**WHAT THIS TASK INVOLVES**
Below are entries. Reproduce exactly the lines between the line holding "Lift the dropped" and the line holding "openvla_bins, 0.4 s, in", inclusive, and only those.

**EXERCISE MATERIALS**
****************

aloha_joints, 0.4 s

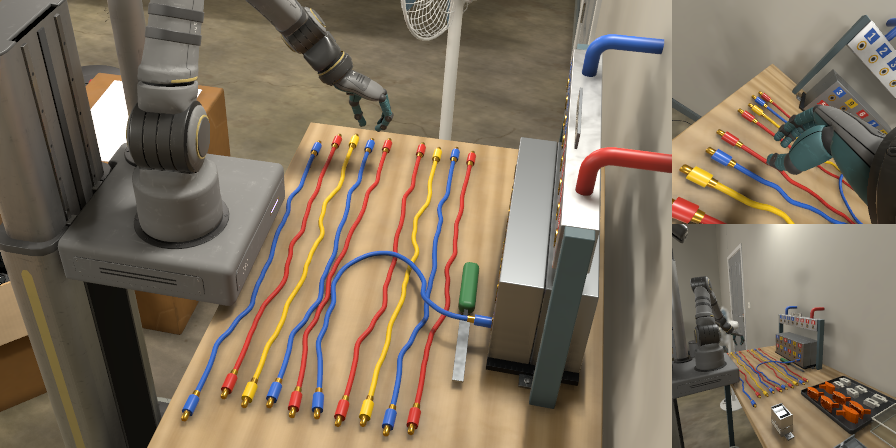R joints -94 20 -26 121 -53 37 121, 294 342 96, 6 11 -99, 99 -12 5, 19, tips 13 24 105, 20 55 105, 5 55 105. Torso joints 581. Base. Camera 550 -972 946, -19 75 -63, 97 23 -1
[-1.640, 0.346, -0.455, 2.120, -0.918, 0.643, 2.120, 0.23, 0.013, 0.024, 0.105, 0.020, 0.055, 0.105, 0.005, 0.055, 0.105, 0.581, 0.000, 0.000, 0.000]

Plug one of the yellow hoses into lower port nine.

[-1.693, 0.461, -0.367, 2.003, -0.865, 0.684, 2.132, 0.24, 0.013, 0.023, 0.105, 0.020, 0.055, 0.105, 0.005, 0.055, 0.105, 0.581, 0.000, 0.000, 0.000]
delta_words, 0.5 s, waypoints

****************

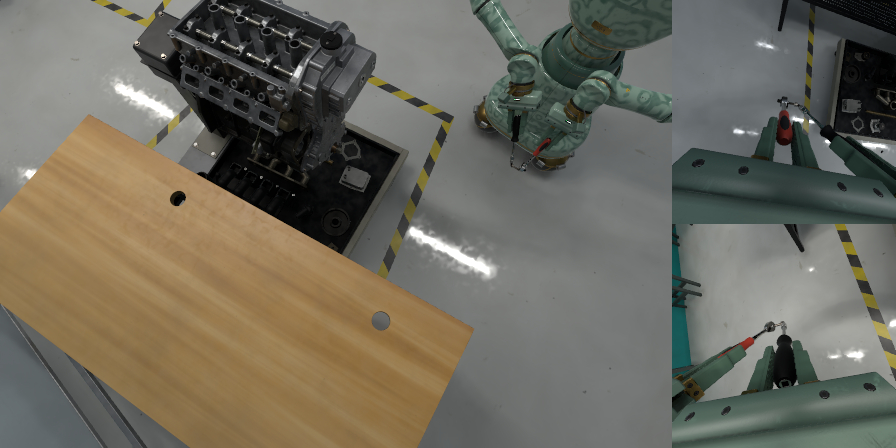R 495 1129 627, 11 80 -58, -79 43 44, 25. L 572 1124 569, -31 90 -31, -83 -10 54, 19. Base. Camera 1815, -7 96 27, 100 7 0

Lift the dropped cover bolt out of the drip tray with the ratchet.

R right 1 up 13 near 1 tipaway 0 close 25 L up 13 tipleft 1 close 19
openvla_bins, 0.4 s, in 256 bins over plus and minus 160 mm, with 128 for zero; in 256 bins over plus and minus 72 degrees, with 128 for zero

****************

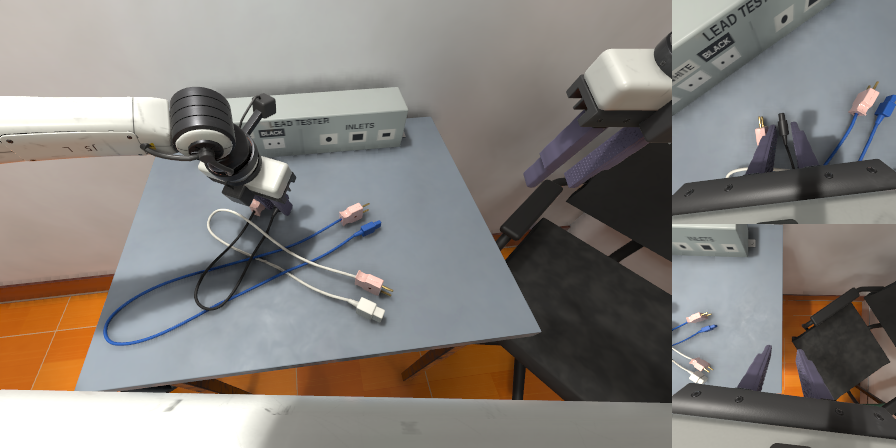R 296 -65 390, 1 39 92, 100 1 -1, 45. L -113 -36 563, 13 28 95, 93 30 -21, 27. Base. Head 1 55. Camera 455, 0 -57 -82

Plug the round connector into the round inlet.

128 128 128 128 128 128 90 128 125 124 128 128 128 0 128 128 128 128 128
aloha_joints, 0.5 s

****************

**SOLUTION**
Lift the dropped cover bolt out of the drip tray with the ratchet.

R right 1 up 13 near 1 tipaway 0 close 25 L up 13 tipleft 1 close 19
openvla_bins, 0.4 s, in 256 bins over plus and minus 160 mm, with 128 for zero; in 256 bins over plus and minus 72 degrees, with 128 for zero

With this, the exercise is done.